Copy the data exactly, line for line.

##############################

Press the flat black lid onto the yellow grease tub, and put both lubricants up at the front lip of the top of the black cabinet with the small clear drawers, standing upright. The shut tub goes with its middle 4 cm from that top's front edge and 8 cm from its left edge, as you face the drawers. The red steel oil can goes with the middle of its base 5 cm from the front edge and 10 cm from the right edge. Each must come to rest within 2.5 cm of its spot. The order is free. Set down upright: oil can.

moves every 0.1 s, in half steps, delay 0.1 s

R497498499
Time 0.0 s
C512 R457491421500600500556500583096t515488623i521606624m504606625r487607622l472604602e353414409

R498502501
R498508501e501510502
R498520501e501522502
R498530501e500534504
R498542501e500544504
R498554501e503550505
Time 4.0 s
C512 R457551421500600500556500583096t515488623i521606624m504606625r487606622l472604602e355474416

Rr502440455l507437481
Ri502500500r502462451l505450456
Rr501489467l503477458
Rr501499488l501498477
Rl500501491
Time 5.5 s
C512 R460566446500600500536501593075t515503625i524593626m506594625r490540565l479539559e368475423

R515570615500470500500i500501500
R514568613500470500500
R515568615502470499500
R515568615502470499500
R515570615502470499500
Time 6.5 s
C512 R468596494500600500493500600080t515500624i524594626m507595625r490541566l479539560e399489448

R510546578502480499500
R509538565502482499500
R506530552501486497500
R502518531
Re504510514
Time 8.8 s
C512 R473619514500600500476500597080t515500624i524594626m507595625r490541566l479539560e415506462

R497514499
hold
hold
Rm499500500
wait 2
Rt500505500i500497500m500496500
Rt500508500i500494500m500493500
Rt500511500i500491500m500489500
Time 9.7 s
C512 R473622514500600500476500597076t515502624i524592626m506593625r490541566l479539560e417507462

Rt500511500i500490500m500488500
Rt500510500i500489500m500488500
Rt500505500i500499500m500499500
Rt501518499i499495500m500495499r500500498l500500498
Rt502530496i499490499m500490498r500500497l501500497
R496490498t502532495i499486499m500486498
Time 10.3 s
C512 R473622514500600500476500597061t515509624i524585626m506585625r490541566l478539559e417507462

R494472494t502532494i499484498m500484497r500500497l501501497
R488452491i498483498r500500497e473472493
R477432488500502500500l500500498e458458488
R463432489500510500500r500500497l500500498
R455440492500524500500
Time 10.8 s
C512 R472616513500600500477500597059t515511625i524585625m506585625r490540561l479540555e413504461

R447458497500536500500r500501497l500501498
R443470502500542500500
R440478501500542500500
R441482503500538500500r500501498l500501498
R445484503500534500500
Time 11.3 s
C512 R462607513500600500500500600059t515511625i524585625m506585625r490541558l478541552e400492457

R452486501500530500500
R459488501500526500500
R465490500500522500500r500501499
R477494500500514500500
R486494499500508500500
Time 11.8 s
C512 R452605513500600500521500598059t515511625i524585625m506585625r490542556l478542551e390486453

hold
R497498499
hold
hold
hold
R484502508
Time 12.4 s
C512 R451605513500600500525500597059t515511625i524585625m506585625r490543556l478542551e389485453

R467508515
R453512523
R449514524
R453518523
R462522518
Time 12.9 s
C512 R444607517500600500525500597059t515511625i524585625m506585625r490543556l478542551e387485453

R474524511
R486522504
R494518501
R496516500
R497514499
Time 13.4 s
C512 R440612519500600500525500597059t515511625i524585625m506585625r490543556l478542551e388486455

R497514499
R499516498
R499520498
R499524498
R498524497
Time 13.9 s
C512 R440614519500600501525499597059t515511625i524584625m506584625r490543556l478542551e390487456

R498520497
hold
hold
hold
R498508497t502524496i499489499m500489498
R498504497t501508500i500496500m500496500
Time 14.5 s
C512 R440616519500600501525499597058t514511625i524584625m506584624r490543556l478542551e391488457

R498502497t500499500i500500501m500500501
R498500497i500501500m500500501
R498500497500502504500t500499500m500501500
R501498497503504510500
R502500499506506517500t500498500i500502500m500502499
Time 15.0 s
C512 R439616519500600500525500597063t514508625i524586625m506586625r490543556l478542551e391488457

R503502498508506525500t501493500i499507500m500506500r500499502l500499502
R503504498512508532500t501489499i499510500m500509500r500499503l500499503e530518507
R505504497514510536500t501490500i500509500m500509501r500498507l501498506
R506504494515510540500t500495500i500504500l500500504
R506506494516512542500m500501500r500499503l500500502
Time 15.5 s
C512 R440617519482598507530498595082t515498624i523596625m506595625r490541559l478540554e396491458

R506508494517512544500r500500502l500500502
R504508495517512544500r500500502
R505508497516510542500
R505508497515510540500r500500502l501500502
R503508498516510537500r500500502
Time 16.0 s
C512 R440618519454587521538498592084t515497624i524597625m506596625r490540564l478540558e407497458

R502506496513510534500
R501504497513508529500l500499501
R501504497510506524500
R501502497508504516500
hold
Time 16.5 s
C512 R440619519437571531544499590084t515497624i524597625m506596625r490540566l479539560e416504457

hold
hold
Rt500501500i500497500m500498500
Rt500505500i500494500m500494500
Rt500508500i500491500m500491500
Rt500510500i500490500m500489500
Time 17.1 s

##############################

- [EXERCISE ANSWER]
Press the flat black lid onto the yellow grease tub, and put both lubricants up at the front lip of the top of the black cabinet with the small clear drawers, standing upright. The shut tub goes with its middle 4 cm from that top's front edge and 8 cm from its left edge, as you face the drawers. The red steel oil can goes with the middle of its base 5 cm from the front edge and 10 cm from the right edge. Each must come to rest within 2.5 cm of its spot. The order is free. Set down upright: oil can.

moves every 0.1 s, in half steps, delay 0.1 s

R497498499
Time 0.0 s
C512 R457491421500600500556500583096t515488623i521606624m504606625r487607622l472604602e353414409

R498502501
R498508501e501510502
R498520501e501522502
R498530501e500534504
R498542501e500544504
R498554501e503550505
Time 4.0 s
C512 R457551421500600500556500583096t515488623i521606624m504606625r487606622l472604602e355474416

Rr502440455l507437481
Ri502500500r502462451l505450456
Rr501489467l503477458
Rr501499488l501498477
Rl500501491
Time 5.5 s
C512 R460566446500600500536501593075t515503625i524593626m506594625r490540565l479539559e368475423

R515570615500470500500i500501500
R514568613500470500500
R515568615502470499500
R515568615502470499500
R515570615502470499500
Time 6.5 s
C512 R468596494500600500493500600080t515500624i524594626m507595625r490541566l479539560e399489448

R510546578502480499500
R509538565502482499500
R506530552501486497500
R502518531
Re504510514
Time 8.8 s
C512 R473619514500600500476500597080t515500624i524594626m507595625r490541566l479539560e415506462

R497514499
hold
hold
Rm499500500
wait 2
Rt500505500i500497500m500496500
Rt500508500i500494500m500493500
Rt500511500i500491500m500489500
Time 9.7 s
C512 R473622514500600500476500597076t515502624i524592626m506593625r490541566l479539560e417507462

Rt500511500i500490500m500488500
Rt500510500i500489500m500488500
Rt500505500i500499500m500499500
Rt501518499i499495500m500495499r500500498l500500498
Rt502530496i499490499m500490498r500500497l501500497
R496490498t502532495i499486499m500486498
Time 10.3 s
C512 R473622514500600500476500597061t515509624i524585626m506585625r490541566l478539559e417507462

R494472494t502532494i499484498m500484497r500500497l501501497
R488452491i498483498r500500497e473472493
R477432488500502500500l500500498e458458488
R463432489500510500500r500500497l500500498
R455440492500524500500
Time 10.8 s
C512 R472616513500600500477500597059t515511625i524585625m506585625r490540561l479540555e413504461

R447458497500536500500r500501497l500501498
R443470502500542500500
R440478501500542500500
R441482503500538500500r500501498l500501498
R445484503500534500500
Time 11.3 s
C512 R462607513500600500500500600059t515511625i524585625m506585625r490541558l478541552e400492457

R452486501500530500500
R459488501500526500500
R465490500500522500500r500501499
R477494500500514500500
R486494499500508500500
Time 11.8 s
C512 R452605513500600500521500598059t515511625i524585625m506585625r490542556l478542551e390486453

hold
R497498499
hold
hold
hold
R484502508
Time 12.4 s
C512 R451605513500600500525500597059t515511625i524585625m506585625r490543556l478542551e389485453

R467508515
R453512523
R449514524
R453518523
R462522518
Time 12.9 s
C512 R444607517500600500525500597059t515511625i524585625m506585625r490543556l478542551e387485453

R474524511
R486522504
R494518501
R496516500
R497514499
Time 13.4 s
C512 R440612519500600500525500597059t515511625i524585625m506585625r490543556l478542551e388486455

R497514499
R499516498
R499520498
R499524498
R498524497
Time 13.9 s
C512 R440614519500600501525499597059t515511625i524584625m506584625r490543556l478542551e390487456

R498520497
hold
hold
hold
R498508497t502524496i499489499m500489498
R498504497t501508500i500496500m500496500
Time 14.5 s
C512 R440616519500600501525499597058t514511625i524584625m506584624r490543556l478542551e391488457

R498502497t500499500i500500501m500500501
R498500497i500501500m500500501
R498500497500502504500t500499500m500501500
R501498497503504510500
R502500499506506517500t500498500i500502500m500502499
Time 15.0 s
C512 R439616519500600500525500597063t514508625i524586625m506586625r490543556l478542551e391488457

R503502498508506525500t501493500i499507500m500506500r500499502l500499502
R503504498512508532500t501489499i499510500m500509500r500499503l500499503e530518507
R505504497514510536500t501490500i500509500m500509501r500498507l501498506
R506504494515510540500t500495500i500504500l500500504
R506506494516512542500m500501500r500499503l500500502
Time 15.5 s
C512 R440617519482598507530498595082t515498624i523596625m506595625r490541559l478540554e396491458

R506508494517512544500r500500502l500500502
R504508495517512544500r500500502
R505508497516510542500
R505508497515510540500r500500502l501500502
R503508498516510537500r500500502
Time 16.0 s
C512 R440618519454587521538498592084t515497624i524597625m506596625r490540564l478540558e407497458

R502506496513510534500
R501504497513508529500l500499501
R501504497510506524500
R501502497508504516500
hold
Time 16.5 s
C512 R440619519437571531544499590084t515497624i524597625m506596625r490540566l479539560e416504457

hold
hold
Rt500501500i500497500m500498500
Rt500505500i500494500m500494500
Rt500508500i500491500m500491500
Rt500510500i500490500m500489500
Time 17.1 s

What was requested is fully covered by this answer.